While taking SQL Server Reporting Services (SSRS) for a trial run I came across a small disadvantage of the Reporting Services scheduler, which indirectly meant a small disadvantage of the SQL Scheduler. I had several clients that were possible SSRS recipients but the desired timelines were throwing a possible manual process into the mix. The central theme of the desired schedules centered around the closing of the accounting period which occurred on the 7th business day of the month versus the calendar day, which was what the SQL Scheduler natively supports.

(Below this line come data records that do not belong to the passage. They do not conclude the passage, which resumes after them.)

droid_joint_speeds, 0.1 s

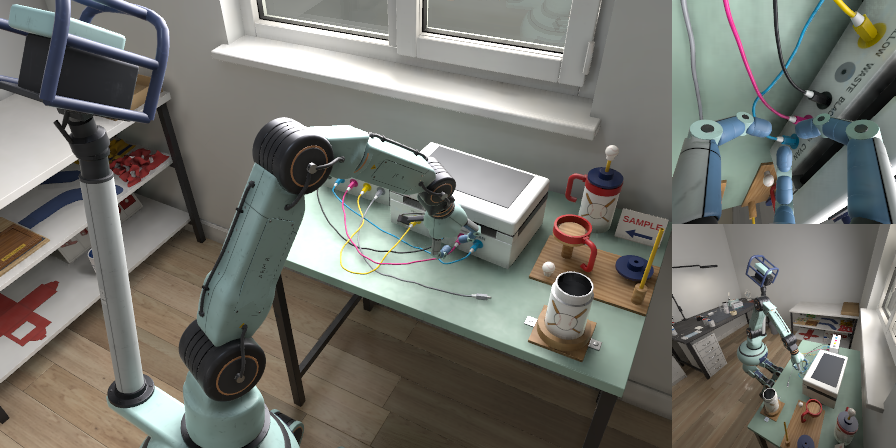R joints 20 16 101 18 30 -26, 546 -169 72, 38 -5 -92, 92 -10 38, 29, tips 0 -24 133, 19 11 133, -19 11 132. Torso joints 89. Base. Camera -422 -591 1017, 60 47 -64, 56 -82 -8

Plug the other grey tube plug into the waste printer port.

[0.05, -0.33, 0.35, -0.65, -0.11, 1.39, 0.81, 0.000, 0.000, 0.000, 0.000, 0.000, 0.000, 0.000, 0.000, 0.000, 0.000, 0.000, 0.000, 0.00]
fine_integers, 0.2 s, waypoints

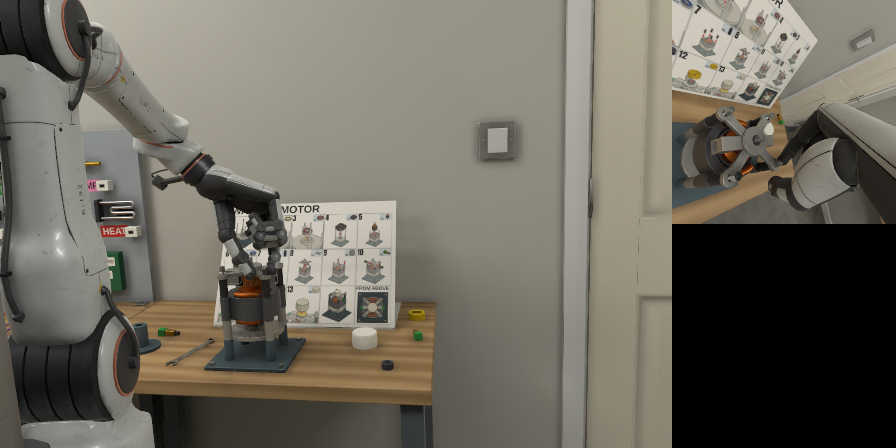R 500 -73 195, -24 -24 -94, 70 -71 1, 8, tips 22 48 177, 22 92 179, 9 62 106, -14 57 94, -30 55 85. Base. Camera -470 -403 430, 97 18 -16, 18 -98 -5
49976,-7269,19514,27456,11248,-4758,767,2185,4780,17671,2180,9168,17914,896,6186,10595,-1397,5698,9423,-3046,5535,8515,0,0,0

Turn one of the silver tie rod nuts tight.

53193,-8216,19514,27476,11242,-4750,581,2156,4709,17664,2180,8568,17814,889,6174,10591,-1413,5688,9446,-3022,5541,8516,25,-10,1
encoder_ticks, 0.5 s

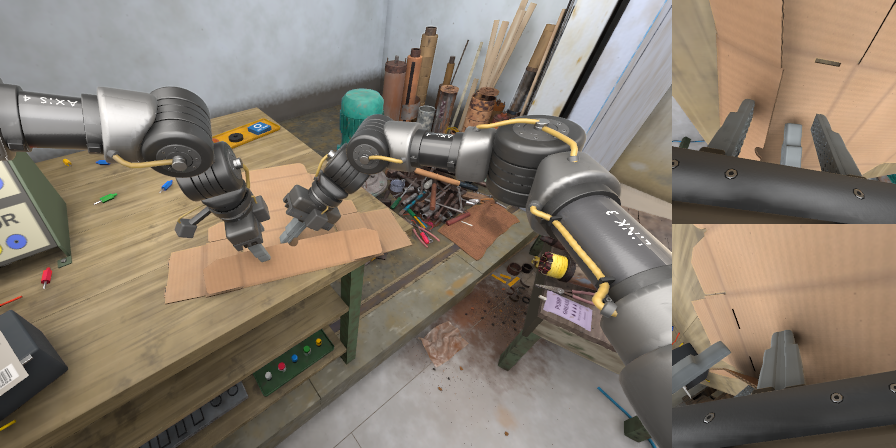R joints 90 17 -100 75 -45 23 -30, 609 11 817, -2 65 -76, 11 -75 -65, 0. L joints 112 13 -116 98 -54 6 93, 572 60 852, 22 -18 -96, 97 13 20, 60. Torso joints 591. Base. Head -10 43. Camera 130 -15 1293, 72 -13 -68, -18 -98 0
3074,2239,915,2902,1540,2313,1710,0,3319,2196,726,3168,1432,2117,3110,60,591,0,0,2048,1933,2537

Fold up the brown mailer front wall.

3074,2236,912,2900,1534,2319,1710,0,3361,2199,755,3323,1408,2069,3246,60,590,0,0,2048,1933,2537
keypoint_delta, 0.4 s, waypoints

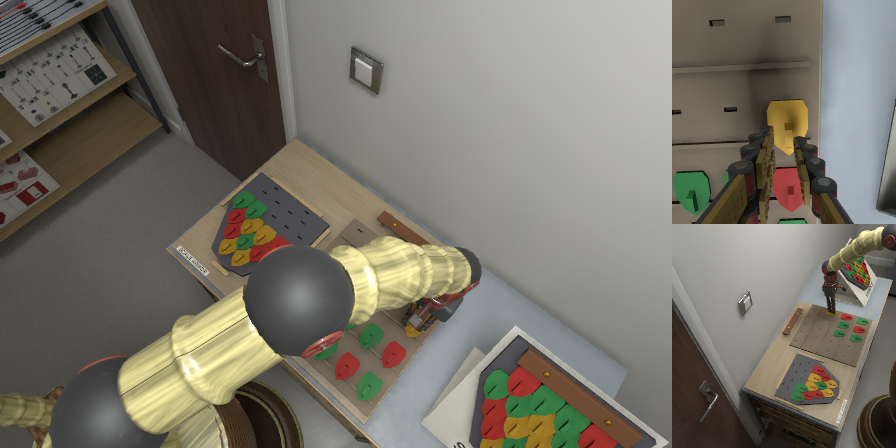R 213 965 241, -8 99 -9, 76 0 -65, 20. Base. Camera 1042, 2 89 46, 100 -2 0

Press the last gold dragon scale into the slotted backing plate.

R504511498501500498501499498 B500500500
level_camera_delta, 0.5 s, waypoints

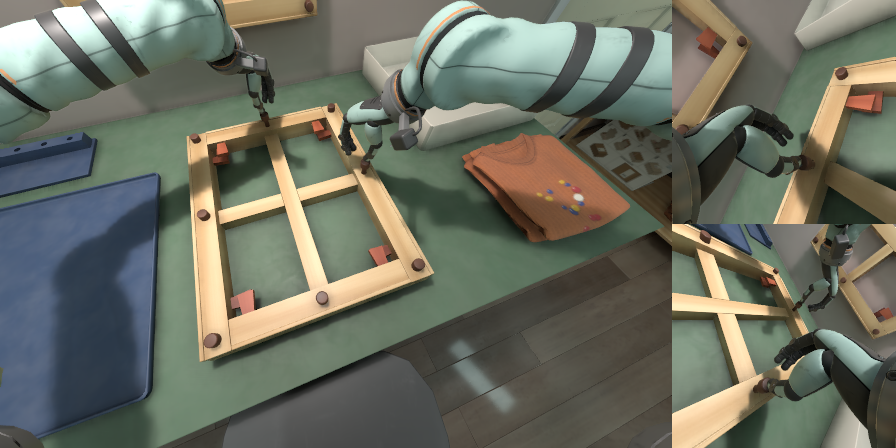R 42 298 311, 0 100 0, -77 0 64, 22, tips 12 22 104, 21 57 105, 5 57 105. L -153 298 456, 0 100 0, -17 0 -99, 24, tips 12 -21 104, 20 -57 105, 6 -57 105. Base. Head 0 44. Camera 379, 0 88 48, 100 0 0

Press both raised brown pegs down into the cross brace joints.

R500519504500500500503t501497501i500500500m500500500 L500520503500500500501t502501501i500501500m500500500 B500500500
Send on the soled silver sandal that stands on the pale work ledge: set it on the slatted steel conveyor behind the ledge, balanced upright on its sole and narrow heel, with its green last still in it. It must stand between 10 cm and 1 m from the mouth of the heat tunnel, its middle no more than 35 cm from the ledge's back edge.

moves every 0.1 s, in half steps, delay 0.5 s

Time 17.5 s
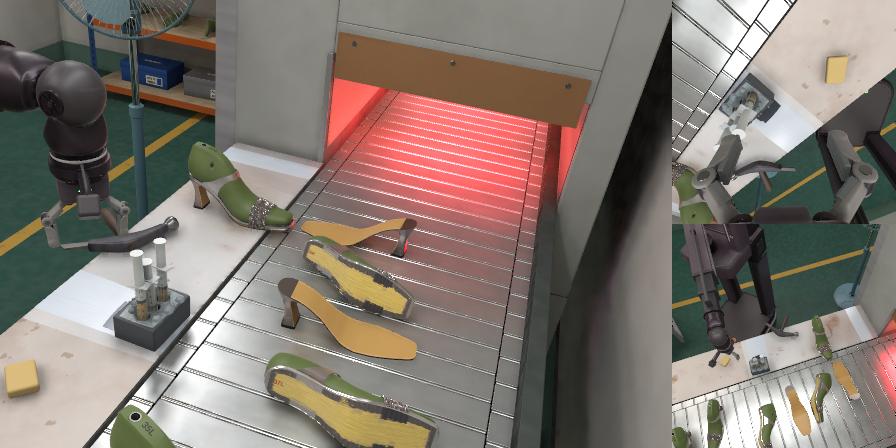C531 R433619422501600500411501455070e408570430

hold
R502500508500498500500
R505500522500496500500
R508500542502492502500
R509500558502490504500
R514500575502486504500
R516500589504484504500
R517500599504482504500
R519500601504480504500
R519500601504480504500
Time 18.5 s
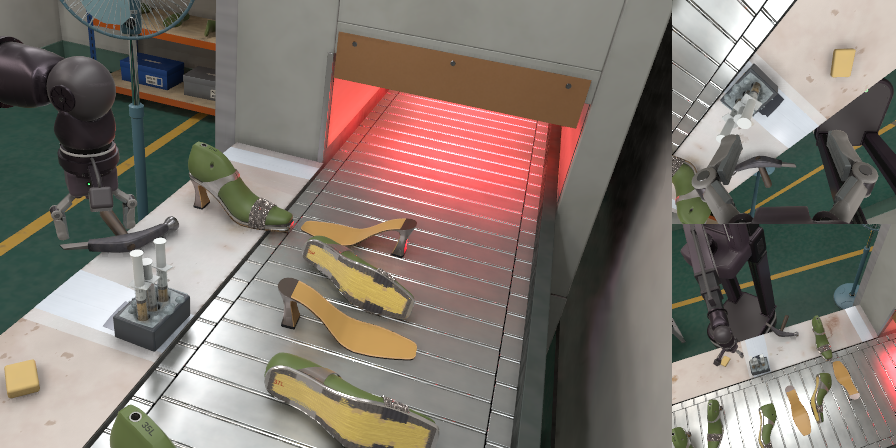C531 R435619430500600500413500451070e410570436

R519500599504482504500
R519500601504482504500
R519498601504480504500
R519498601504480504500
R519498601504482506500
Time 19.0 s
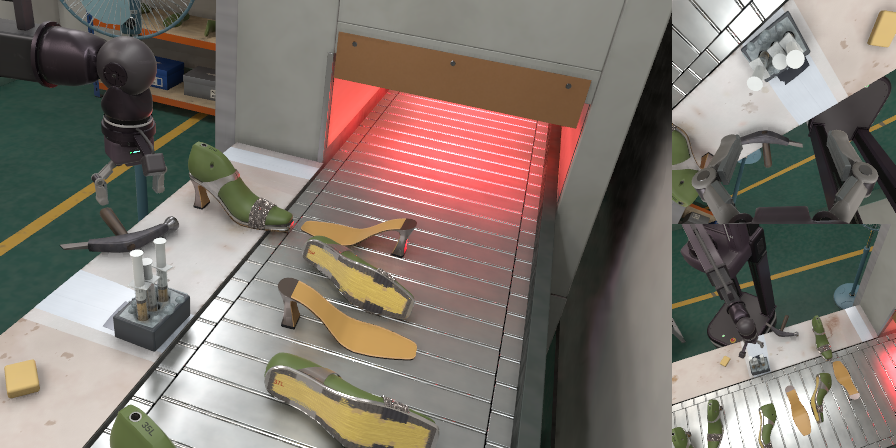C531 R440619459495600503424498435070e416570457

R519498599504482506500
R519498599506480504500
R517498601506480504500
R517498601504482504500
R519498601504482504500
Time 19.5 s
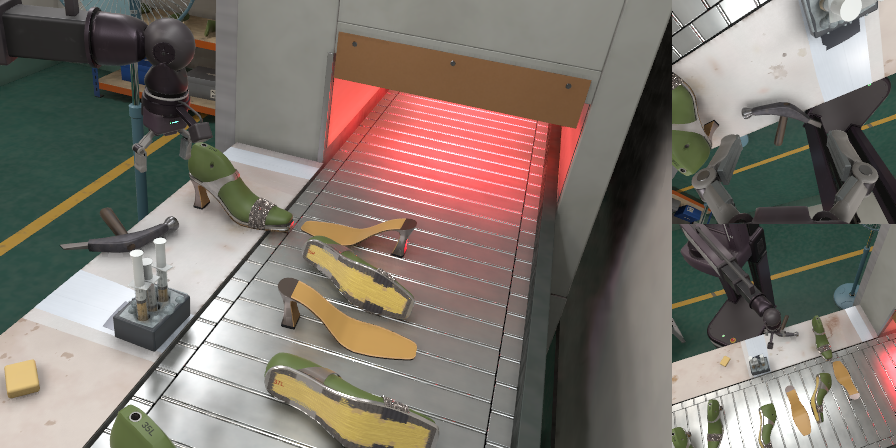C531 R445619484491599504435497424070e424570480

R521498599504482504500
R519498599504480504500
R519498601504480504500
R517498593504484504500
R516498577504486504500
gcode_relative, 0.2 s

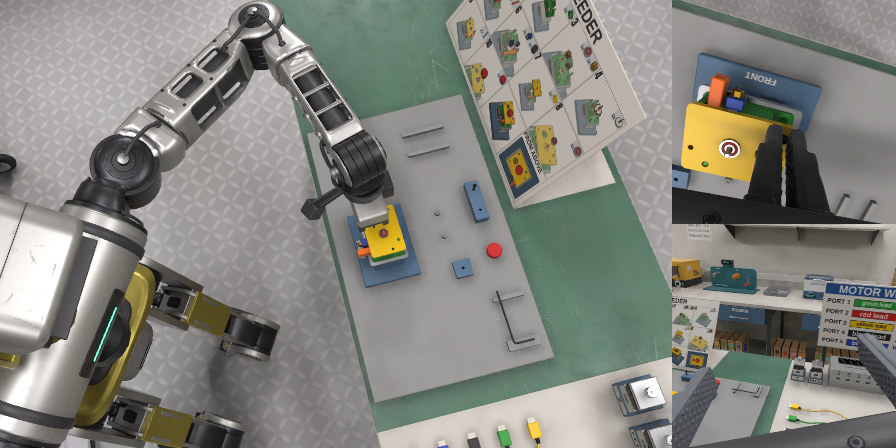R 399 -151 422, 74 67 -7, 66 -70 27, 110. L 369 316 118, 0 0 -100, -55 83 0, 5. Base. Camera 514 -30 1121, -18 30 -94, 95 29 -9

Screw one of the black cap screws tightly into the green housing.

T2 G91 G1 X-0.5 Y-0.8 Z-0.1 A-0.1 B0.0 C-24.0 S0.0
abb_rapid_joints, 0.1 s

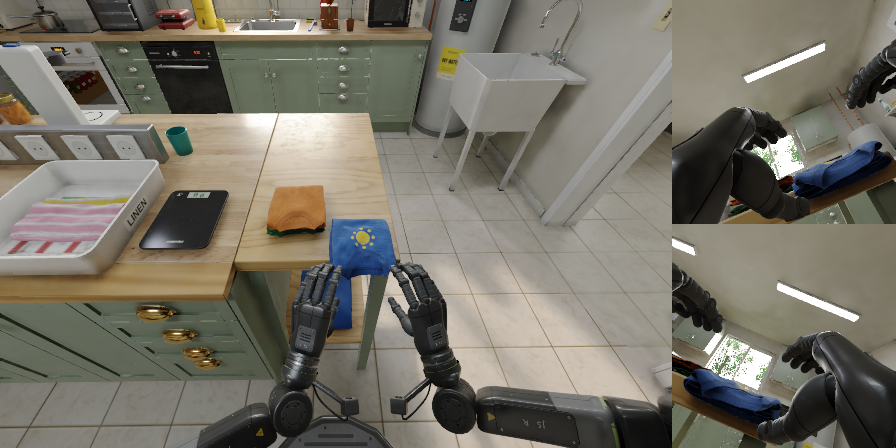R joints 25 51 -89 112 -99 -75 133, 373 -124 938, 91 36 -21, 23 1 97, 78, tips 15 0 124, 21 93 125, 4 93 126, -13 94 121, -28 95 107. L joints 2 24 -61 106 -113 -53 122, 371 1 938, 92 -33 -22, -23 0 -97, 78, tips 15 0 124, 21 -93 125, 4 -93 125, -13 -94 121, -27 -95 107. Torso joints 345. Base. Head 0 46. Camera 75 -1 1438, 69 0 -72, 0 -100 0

To alleviate this problem I put together a procedure that updates the schedule entries with the appropriate business day of the month, as well as a new table and helper functions.
Together, these objects are designed to update the calendar day entry of the SQL Agent schedule with the business day that was calculated from the passed date. The code is available for download here. To implement this it will be necessary to create a job that runs periodically and calls the procedure.
The code sample consists of the following:
- Structure for the table to store the calendar days for each of the schedules that need to run on a specific business day
- Data inserts for the table
- Helper functions that provide the values to store in the system tables. NOTE: fnuGetWorkDay uses a table (HOLIDAY) that falls outside the scope of this script.
- Procedure that updates the values
Here is an example call to the procedure to put in a job step:
EXEC dbo.spuSETFiscalSchedules @dt = ’12/1/2005′
Either the target database or the code will need some changes to get this working, but hopefully this provides a starting place for those interested.